Replace v8::Object::Set with CreateDataProperty for security reasons.

chrome/renderer/extensions/automation_internal_custom_bindings.cc

 // Copyright 2014 The Chromium Authors. All rights reserved.
 // Use of this source code is governed by a BSD-style license that can be
 // found in the LICENSE file.
 
 #include "chrome/renderer/extensions/automation_internal_custom_bindings.h"
 
 #include <stddef.h>
 #include <stdint.h>
 
 #include <memory>
@@ skipping 29 matching lines @@
       v8::String::NewFromUtf8(
           isolate,
           "Invalid arguments to AutomationInternalCustomBindings function",
           v8::NewStringType::kNormal)
           .ToLocalChecked());
 
   LOG(FATAL) << "Invalid arguments to AutomationInternalCustomBindings function"
              << automation_bindings->context()->GetStackTraceAsString();
 }
 
-v8::Local<v8::Value> CreateV8String(v8::Isolate* isolate, const char* str) {
-  return v8::String::NewFromUtf8(isolate, str, v8::String::kNormalString,
-                                 strlen(str));
+v8::Local<v8::String> CreateV8String(v8::Isolate* isolate,
+                                     const std::string& str) {
+  return v8::String::NewFromUtf8(isolate, str.c_str(),

[Devlin, 2017/04/24 20:01:42]

nit: Let's use gin::StringToSymbol()

[dmazzoni, 2017/04/26 00:09:35]

Done.

+                                 v8::String::kNormalString, str.length());
 }
 
-v8::Local<v8::Value> CreateV8String(v8::Isolate* isolate,
-                                    const std::string& str) {
-  return v8::String::NewFromUtf8(isolate, str.c_str(),
-                                 v8::String::kNormalString, str.length());
+// Note: when building up an object to return from one of the
+// automation API bindings like a rect ({left: 0, top: 0, ...}) or
+// something like that, we should use this function instead of
+// v8::Object::Set, because a malicious extension author could use
+// Object.defineProperty to override a setter and trigger all sorts of
+// things to happen in the middle of one of our functions below.

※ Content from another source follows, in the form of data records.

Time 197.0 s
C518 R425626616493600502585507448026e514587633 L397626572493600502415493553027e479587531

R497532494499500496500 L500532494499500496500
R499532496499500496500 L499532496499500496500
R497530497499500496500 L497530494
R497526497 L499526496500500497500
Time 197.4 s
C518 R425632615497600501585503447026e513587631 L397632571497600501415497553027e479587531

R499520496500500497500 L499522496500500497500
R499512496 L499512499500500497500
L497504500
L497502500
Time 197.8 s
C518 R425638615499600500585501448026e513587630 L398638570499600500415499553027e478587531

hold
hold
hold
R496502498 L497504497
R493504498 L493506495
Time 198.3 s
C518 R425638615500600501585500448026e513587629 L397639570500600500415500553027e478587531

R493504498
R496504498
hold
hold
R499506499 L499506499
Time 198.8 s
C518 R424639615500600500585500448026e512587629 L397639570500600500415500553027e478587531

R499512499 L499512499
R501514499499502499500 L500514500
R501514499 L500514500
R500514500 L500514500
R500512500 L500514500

[Devlin, 2017/04/24 20:01:42]

I'd expand this to say that this is only safe if the |object| is passed into
this function before it can be exposed to any untrusted script.  This isn't a
panacea for getters/setters, and only works because we know that the object
can't have any getters/setters installed yet.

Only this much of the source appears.